The city that wins Friday's International Olympic Committee (IOC) vote will be guaranteed at least $1.2 billion from the sale of television rights and sponsorships for the world's most prestigious sporting event, according to IOC marketing director Michael Payne.
Olympic sources say Beijing is the favourite to hold off strong candidates Paris and Toronto in the vote of all IOC members and win the right to stage the Games for the first time.
Japan's Osaka and Istanbul, the other candidates in the five-city battle, are unlikely to figure highly in the vote.
Gone are the days when the huge cost of staging the Olympics provided an intimidating prospect. In the modern sports world of billion-dollar deals for television rights and sponsorship, winning the right to stage the Games has huge economic advantages as well as political and sporting prestige.

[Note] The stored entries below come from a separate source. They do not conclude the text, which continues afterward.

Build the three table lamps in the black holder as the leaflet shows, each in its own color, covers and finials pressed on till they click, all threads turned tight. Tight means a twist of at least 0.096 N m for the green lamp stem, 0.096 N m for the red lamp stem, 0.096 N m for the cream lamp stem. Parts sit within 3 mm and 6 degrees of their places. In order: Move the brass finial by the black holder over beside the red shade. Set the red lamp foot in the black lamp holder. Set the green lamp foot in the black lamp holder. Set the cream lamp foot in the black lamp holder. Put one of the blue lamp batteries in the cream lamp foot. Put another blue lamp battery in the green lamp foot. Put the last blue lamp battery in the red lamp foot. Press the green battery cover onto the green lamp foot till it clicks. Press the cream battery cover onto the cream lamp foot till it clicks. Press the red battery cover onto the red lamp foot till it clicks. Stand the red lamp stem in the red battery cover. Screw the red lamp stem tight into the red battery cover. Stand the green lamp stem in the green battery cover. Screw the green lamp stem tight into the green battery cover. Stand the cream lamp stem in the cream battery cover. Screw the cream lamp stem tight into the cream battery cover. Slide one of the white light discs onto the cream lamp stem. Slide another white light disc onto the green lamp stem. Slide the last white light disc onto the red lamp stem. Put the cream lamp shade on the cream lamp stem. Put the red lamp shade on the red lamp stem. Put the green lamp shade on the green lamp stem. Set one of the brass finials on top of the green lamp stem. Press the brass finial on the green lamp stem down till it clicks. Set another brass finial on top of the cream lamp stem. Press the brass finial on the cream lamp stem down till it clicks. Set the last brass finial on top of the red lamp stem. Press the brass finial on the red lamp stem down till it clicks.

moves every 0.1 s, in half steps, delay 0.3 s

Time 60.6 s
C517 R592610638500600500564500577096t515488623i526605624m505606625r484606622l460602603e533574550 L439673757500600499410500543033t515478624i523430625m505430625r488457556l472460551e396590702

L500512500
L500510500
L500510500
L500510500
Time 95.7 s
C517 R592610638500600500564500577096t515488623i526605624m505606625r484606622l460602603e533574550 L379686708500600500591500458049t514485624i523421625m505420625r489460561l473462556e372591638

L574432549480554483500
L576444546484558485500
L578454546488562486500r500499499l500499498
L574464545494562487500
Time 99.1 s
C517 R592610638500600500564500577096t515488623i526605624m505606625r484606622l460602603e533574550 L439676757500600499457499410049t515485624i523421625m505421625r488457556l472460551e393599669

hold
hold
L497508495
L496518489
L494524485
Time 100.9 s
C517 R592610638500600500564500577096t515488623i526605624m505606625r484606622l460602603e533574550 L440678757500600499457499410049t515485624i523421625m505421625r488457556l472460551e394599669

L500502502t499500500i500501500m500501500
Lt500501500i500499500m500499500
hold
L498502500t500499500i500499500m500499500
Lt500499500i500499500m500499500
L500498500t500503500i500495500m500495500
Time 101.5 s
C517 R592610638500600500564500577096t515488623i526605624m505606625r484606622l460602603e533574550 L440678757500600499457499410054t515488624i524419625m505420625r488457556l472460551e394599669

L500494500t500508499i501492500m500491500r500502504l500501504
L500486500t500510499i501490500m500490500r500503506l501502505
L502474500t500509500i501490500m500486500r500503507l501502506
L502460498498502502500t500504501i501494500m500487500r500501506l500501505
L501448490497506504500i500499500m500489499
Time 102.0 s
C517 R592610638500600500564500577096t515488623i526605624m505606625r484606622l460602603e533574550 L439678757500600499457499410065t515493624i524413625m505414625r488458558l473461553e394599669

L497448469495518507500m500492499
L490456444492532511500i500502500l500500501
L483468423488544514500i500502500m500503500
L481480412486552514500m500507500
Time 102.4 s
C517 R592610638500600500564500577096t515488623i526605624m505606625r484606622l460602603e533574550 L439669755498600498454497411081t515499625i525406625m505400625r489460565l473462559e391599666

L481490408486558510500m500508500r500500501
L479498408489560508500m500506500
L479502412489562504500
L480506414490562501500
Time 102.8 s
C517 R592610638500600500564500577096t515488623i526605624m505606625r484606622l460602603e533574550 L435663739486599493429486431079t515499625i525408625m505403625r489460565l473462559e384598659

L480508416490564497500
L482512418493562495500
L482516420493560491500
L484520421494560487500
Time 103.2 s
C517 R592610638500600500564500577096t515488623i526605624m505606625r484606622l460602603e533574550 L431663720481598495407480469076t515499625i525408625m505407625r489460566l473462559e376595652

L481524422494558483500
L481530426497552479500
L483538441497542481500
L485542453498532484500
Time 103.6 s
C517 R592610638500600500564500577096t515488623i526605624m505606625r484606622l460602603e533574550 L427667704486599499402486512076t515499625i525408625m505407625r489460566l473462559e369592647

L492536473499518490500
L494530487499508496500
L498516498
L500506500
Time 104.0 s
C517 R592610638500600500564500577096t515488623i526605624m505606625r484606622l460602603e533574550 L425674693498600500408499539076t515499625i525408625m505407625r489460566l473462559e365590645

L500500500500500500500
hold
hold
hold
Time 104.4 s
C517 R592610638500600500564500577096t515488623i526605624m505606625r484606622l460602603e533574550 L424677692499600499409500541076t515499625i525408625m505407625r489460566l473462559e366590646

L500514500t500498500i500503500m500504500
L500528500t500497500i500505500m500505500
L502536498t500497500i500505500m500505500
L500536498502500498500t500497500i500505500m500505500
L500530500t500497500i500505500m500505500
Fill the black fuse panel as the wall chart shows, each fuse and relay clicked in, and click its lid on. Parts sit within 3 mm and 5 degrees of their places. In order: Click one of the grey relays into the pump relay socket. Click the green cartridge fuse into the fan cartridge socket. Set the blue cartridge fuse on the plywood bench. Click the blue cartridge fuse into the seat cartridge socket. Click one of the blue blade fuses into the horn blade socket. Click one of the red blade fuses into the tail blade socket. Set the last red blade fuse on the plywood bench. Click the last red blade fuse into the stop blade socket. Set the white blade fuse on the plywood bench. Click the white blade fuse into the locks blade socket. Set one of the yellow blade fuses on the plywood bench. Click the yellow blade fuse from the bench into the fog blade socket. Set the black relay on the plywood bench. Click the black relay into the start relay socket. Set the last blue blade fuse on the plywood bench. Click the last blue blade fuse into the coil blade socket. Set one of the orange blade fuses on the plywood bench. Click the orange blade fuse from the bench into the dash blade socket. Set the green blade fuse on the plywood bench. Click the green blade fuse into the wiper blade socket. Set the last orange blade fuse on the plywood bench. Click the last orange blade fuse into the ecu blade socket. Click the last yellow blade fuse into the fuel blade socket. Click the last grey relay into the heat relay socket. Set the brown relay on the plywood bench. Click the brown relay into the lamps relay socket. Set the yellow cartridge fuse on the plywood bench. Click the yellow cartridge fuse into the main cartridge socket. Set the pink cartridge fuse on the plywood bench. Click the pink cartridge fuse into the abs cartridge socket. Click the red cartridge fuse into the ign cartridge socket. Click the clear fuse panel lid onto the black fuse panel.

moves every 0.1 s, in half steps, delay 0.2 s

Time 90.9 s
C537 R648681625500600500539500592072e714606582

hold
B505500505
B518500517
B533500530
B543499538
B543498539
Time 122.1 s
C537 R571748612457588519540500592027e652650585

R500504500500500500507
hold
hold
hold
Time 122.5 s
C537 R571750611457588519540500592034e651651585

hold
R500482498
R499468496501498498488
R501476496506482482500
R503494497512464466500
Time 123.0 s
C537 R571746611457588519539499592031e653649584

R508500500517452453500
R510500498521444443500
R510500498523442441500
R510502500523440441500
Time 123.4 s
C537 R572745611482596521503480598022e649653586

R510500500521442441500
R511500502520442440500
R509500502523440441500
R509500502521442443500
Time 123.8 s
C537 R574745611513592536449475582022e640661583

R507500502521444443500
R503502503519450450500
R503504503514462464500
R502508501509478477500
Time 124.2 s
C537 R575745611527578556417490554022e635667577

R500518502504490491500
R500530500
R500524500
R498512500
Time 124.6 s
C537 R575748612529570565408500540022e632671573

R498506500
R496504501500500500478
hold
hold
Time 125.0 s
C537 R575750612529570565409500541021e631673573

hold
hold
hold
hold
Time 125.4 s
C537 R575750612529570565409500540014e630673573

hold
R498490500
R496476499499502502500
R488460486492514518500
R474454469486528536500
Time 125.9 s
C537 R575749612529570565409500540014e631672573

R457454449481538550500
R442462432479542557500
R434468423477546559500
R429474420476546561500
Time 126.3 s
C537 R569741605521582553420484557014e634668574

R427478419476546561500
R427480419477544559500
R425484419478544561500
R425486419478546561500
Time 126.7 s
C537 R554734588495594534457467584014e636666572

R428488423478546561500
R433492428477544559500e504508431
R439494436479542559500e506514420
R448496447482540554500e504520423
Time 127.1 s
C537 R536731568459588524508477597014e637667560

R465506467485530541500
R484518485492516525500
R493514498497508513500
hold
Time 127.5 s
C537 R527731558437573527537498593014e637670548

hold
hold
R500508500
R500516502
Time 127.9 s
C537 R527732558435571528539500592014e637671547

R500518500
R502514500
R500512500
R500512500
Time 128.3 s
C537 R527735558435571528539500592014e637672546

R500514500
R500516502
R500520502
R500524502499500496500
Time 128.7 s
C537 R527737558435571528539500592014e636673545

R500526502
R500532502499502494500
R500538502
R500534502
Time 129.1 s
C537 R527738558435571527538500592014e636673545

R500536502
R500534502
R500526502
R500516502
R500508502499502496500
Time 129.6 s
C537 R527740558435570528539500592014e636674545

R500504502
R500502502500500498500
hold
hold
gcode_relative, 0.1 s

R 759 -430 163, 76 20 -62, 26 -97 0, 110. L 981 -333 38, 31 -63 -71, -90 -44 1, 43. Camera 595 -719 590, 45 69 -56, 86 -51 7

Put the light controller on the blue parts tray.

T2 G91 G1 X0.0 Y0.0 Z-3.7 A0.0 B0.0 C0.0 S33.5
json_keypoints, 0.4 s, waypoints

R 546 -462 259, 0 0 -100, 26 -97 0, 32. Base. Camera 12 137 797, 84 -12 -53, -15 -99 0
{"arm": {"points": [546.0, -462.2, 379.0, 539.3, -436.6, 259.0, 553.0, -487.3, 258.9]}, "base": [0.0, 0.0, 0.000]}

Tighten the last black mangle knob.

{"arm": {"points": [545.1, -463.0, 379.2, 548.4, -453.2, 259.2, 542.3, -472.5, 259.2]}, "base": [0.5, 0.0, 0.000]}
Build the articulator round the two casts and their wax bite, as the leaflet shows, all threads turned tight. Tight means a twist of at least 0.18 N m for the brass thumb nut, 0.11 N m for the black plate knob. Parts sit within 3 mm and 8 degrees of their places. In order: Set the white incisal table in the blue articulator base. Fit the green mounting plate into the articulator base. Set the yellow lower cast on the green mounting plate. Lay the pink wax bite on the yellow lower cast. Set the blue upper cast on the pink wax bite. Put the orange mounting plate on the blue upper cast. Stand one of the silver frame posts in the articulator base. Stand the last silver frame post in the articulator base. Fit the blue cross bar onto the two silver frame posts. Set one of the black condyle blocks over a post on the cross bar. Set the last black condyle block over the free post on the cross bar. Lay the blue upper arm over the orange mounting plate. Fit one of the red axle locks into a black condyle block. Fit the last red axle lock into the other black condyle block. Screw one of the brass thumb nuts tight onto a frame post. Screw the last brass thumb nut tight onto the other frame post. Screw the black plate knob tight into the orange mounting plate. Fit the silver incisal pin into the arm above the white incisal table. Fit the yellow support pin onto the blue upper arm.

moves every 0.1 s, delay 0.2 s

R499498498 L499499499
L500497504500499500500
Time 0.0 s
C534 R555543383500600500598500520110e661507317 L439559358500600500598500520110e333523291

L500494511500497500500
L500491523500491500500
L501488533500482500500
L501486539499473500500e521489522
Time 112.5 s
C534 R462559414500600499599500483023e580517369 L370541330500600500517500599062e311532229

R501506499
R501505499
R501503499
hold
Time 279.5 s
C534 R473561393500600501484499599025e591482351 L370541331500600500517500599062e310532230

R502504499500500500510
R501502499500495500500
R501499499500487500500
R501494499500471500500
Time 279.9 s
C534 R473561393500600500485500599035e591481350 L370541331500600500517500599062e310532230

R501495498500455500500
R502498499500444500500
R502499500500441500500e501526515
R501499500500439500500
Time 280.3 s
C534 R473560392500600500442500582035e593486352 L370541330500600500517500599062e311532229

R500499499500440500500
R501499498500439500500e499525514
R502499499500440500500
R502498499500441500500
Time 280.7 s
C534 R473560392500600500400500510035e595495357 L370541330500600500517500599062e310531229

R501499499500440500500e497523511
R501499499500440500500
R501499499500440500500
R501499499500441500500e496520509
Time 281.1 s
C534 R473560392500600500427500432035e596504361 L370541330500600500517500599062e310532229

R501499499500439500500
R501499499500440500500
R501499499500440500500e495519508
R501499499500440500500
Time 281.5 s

Many of the world's stock markets will be watching Friday's decision with special interest since a Beijing victory could have a major influence on China's economic development in the next seven years and on the international blue chip companies that are working hard to tap its attractive market.
As Olympic leaders prepared for Tuesday's second day of an IOC executive board meeting ahead of Friday's decision, IOC marketing commission chief Dick Pound said the financial advantages of the Games were attracting more cities to bid.
Cities around the world, including London and major U.S. cities, are already preparing possible bids for the 2012 Games, once the venue for 2008 is decided. The decision for 2012 will be taken in four years.
The 2008 race started with 10 bidding cities before the organisation reduced the number to five for the deciding vote.
"It is a huge net plus. If you can't organise the Games for a billion dollars, you are just not doing it right. In Atlanta (in 1996), they built the stadium, they built all those facilities out of the Olympic revenue,” said Pound.
"Twenty-five years ago in Montreal the worldwide television revenues were $35 million dollars. By Atlanta they were $935 million. For last year's Sydney Games they were $1.3 billion."
He added: "I think you can go to your taxpayer and say: 'look it is not going to cost us anything."